上図の通りフィデリティ・USリートは、基準価額の下落幅は他社よりも小さく安定している。それなのに分配金再投資後基準価額ではトップの伸びを示しており、上図の中では優秀な投信といえる。さらに手数料はフィデリティ証券であれば0%で、信託報酬も他社よりは僅かだが安いのもポイントだ。分配金の健全度は最大値の100%には遥かに遠い26%で優秀とは言い難い。とはいえ、同じ米国リート型投信の中では優秀な部類に入る。

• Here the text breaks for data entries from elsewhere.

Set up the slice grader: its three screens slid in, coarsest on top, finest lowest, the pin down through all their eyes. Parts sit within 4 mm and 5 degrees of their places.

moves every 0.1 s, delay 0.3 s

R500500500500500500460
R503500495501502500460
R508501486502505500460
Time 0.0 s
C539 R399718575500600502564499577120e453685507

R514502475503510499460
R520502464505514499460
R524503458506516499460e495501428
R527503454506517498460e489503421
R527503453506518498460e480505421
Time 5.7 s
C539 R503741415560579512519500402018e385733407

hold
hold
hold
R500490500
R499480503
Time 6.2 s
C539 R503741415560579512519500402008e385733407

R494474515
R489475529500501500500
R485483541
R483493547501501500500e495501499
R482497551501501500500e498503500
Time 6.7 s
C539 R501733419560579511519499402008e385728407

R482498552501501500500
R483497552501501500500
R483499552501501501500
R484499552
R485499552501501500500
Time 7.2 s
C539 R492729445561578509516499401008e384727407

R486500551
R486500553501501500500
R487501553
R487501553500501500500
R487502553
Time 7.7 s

この投信を100万円で3年運用した場合だが、分配金が維持されれば3年で合計50万円の分配金が受け取れ、元手の100万円は75万円になるため、計算上は利益が出ることになり利回りは最大9%となる。ただ、直近の過去3年の実績値では、大きく基準価額が下げている局面もあり、利回りはマイナス11%まで落ち込む可能性もある。それでも他社よりは優秀だが、一応は覚悟をしておいた方がいいだろう。

最後に結論だが、この投信は米国リート(USリート)を検討中の人には第一候補になるだろう。分配金額だけで考えれば他社の方が良く見えるかもしれないが、分配金の中身や基準価額を考えれば答えは一目瞭然だ。さらに機動的に組み入れ比率を変えてきた過去があるため、仮にオフィス関連が今後伸びなかったとしても、新たな視点で運用してくれる可能性が高い。

ただし、冒頭でも既述したようにアメリカに投資している以上は、為替の影響を多分に受ける点は忘れずにおきたい。円安が完全に反転して円高傾向が続くようであれば、この投信に限らず非常に大きなマイナスを受ける。為替が円高傾向に入ったか否かは常に注視して、購入・売却を考える必要がある。